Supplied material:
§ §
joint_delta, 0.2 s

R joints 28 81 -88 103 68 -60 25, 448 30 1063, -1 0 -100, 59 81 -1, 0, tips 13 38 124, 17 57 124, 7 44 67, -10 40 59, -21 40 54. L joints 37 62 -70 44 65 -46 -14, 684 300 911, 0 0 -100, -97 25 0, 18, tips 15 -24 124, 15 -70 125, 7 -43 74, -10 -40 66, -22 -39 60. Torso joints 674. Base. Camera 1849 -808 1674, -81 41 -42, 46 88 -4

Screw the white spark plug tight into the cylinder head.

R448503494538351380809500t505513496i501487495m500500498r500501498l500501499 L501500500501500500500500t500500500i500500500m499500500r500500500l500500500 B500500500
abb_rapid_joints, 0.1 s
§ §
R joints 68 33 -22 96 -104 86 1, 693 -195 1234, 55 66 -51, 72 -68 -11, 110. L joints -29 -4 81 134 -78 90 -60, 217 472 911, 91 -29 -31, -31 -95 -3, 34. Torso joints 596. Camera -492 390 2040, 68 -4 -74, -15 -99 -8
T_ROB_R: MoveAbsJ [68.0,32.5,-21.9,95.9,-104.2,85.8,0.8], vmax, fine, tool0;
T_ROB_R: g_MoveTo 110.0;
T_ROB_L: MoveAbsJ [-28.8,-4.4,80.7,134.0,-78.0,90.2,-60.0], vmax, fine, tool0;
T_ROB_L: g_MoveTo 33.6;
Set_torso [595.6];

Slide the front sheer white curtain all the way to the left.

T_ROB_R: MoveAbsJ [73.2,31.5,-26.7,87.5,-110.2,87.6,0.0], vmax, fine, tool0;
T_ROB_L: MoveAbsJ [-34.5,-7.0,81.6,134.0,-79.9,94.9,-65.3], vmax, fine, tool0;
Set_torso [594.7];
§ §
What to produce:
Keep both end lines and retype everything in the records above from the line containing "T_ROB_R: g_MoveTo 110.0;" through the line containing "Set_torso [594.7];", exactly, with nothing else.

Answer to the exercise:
T_ROB_R: g_MoveTo 110.0;
T_ROB_L: MoveAbsJ [-28.8,-4.4,80.7,134.0,-78.0,90.2,-60.0], vmax, fine, tool0;
T_ROB_L: g_MoveTo 33.6;
Set_torso [595.6];

Slide the front sheer white curtain all the way to the left.

T_ROB_R: MoveAbsJ [73.2,31.5,-26.7,87.5,-110.2,87.6,0.0], vmax, fine, tool0;
T_ROB_L: MoveAbsJ [-34.5,-7.0,81.6,134.0,-79.9,94.9,-65.3], vmax, fine, tool0;
Set_torso [594.7];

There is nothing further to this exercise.